Mais, comment deux alcidiens imprégnés du sens de la justice, de celui de la loyauté, pour qui
faire preuve de courage était aussi naturel que n’importe quelle autre fonction vitale, auraient-ils
pu rester indifférents aux traitements que subissaient les bagnards dans le camp ? Et comment
ne pas répondre aux gardes, quand leurs ordres allaient jusqu’à l’absurdité ?
Des décharges intermédiaires, Parfait et Estéban en avaient eu leur compte. Au bout d’une
semaine, Intervenir, Résister, étaient devenus leur marque de fabrique. Quand bien même à
chaque fois ils devaient se tordre de douleur. Ils se galvanisaient l’un l’autre. Et quand l’un
subissait une décharge, il n’était pas rare que l’autre en subisse une à son tour dans les minutes
qui suivaient. C’est à cette époque, qu’on s’était mis à les surnommer « les deux !». S’en
prendre à l’un, c’était s’en prendre à l’autre. Peu à peu, ils étaient devenus le centre de
l’attention du camp. Leur résistance dépassait l’entendement. Les bagnards les plus faibles se
mettaient sous leur protection. La haine des deux chevaliers, leur sentiment de révolte se
nourrissaient de chaque décharge supplémentaire. Bien sûr, à cette cadence, ils marchaient à la
mort. Ce n’était qu’une question de temps.
Alors, l’Ancien était intervenu. C’était un homme de soixante-cinq ans, au crâne dégarni.

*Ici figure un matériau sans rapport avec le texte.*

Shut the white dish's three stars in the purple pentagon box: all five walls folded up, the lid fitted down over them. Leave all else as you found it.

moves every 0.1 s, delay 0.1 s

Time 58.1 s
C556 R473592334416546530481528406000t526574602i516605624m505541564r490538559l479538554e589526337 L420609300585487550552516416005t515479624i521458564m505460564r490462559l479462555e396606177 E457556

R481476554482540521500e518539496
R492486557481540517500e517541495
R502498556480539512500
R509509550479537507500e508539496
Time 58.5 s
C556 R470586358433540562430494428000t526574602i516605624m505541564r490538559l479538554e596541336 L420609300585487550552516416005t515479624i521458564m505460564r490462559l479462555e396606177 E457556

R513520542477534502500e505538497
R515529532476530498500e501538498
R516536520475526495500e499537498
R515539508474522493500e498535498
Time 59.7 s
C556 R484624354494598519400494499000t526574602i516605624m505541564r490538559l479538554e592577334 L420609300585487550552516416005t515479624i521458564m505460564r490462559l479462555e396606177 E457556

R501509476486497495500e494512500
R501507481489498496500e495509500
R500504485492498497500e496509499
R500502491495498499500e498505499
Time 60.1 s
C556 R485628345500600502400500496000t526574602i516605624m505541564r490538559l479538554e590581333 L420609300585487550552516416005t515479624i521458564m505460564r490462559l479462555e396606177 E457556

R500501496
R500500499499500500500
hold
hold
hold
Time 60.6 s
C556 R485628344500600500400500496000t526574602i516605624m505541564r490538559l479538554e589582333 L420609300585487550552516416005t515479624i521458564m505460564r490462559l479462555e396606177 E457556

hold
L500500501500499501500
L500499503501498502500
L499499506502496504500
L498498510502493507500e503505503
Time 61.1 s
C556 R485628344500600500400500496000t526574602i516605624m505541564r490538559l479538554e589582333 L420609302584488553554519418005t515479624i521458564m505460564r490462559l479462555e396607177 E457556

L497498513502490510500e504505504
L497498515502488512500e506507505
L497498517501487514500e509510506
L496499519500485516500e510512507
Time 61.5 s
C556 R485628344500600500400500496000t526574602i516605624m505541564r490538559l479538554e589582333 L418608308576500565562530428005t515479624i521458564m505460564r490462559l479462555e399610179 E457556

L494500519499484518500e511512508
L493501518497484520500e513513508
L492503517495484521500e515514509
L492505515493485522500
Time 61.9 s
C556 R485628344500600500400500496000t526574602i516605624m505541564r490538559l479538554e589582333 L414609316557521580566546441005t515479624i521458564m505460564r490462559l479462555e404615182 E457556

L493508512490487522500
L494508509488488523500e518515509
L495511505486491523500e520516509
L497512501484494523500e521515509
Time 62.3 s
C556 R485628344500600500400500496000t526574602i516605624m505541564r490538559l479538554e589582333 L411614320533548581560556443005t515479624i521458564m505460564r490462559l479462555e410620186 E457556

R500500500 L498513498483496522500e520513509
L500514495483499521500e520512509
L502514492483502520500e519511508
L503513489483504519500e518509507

Seules, quelques touffes de cheveux blancs poussaient derrière ses oreilles. Au milieu des
profondes rides qui creusaient son visage, son regard gris acier étincelait d’une lucidité
extraordinaire. Sous sa peau, saillait une couche de muscles rôdés, endurcis par trente-cinq
années de travaux forcés. Enfin sa peau, noircie par le travail en plein air et par l’air vicié de la
mine, se fendillait de petites veinules roses.